今までの物語の舞台は基本的にトレミア・アカデミーという枠組みの中に閉塞していたので、もうまず他に名詠学校があって、学校によって様々な教育方針を持っているということが物凄く新鮮だったり。いや、考えてみたら当たり前なのですが…。ネイトとクルーエル、エイダとミオの4人を除き、舞台と共に彼らを取り巻くキャラクター達もほぼ一新されてます。しかし、物語の展開が5巻から引き続きクライマックス直前といった雰囲気なのであまり「心機一転・新シリーズ開幕!」という感じではないかも。

新キャラでは色名詠の使い手・レフィスが良い味出してました。天然系朴念仁は良い…ヘレンとのカップルぶりもなかなか良いのですが、異端の名詠士同士となるネイトとのコンビっぷりが中々美味しいものがあってお気に入りだったりします。しかし、何より少しずつ単なるクラスメイトから仲の良い友達、そしてかけがえの無い親友と一歩一歩進展していくネイトとクルーエルの関係が素敵。やはりクルーエルのために頑張るネイトの姿はかっこいい反面どこか可愛らしいというかなんというか。クルーエルに触発されて少し女の子らしい一面を覗かせるエイダにも色々と先行き不安ながら何かのフラグが見えたり見えなかったりします(なんていうか、とても先行き不安なフラグだけど)。

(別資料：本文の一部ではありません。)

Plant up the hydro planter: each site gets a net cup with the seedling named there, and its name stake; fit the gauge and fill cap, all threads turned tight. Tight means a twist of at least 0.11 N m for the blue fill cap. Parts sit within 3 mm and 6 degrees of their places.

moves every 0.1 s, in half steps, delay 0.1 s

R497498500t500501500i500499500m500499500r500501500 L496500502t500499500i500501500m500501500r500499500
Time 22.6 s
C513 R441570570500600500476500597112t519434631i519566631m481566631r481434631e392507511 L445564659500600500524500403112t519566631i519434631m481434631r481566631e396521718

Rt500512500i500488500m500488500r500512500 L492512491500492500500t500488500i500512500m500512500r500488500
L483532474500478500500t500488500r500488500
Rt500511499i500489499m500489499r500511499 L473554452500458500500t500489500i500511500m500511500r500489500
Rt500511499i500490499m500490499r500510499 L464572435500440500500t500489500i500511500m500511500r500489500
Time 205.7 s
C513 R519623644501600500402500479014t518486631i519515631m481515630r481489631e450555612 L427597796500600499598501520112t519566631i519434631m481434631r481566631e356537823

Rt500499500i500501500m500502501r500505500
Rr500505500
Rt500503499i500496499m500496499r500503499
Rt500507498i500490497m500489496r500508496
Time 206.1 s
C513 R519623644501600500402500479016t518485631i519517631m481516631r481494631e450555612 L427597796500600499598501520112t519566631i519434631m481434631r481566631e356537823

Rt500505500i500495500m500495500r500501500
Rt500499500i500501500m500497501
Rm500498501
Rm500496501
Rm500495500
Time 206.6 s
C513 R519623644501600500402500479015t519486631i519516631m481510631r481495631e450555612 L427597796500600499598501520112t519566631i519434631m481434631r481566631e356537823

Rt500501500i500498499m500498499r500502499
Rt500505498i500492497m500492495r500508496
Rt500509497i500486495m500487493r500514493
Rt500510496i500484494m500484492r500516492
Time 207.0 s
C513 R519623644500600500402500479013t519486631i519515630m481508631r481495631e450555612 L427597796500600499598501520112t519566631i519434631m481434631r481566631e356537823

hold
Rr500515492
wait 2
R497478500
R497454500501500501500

何かと言葉を濁す半面、不穏な言葉を口にするアーマにアマリリス、再びクルーエルを襲う不穏な影、動き出したシャオ一派、そしてネイトとシャオの邂逅……と、物語はこのまま一気にクライマックスに突入する模様。今回はその序章といった感じで散々盛り上がった4巻5巻あたりと比べるとちょっと急展開すぎる部分が気になってしまったのですが、これからまたぐんぐん盛り上がっていくと思われる8巻以降が楽しみです。

…ていうか、ひょっとしてミオにも何か秘密があったりするんだろうか…物語の根幹に関わりそうなキャラクターを残してキャラクターが一新される今回で唯一居残ってる件といい、なんか微妙にそう受け取れるような表現が見え隠れ……。